Tú misma dijiste que las otras mujeres en mi vida no significaban nada para ti — te eran indiferentes.” “Ah, el amor de mi Compañero me hizo más… tolerante con otros.” Nami dio una pirueta elegante, su risa resonando como una melodía inquietante alrededor de la isla aislada.

“Aún llamaré a Tsubasa mi Alter Ego.

Ella es, después de todo, mi polo opuesto.

La vida a mi muerte.

La luz a mis sombras.

Existo para proteger y elevar a mi amado a su posición justa en los Cielos, mientras ella existe para proteger a tus seres queridos.

En resumen, Tsubasa e Izanami son dos caras de la misma moneda.

Nos completamos.” Su teoría sobre la relación antitética entre Tsubasa y Nami era astuta.

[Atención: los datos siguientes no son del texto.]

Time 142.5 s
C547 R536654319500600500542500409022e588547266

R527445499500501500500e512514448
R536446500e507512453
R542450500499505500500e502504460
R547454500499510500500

En teoría, con Tsubasa, Nami representaba una yandere ideal — una impulsada por el deseo de protegerlo y la otra impulsada a proteger a los que lo rodean.

Lo abarcaba todo lo que necesitaba para disfrutar de su vida.

El único resultado terrible de su existencia continua era la posibilidad de que Nami se transformara en una extraña o perdiera su sentido del yo.

“Bueno, ¿qué pasó con Tsubasa siendo nuestra hija?” “Ya no es posible.

Además, no tengo la edad suficiente para ser madre—ups, olvidé que a mi Compañero le gustan las milf.

Es una lástima que Tsubasa no pueda ser mi hija con ella viviendo en mi cabeza y todo eso.” “Tú vives en mi cabeza, y Tsubasa vive en la tuya…” Se rió.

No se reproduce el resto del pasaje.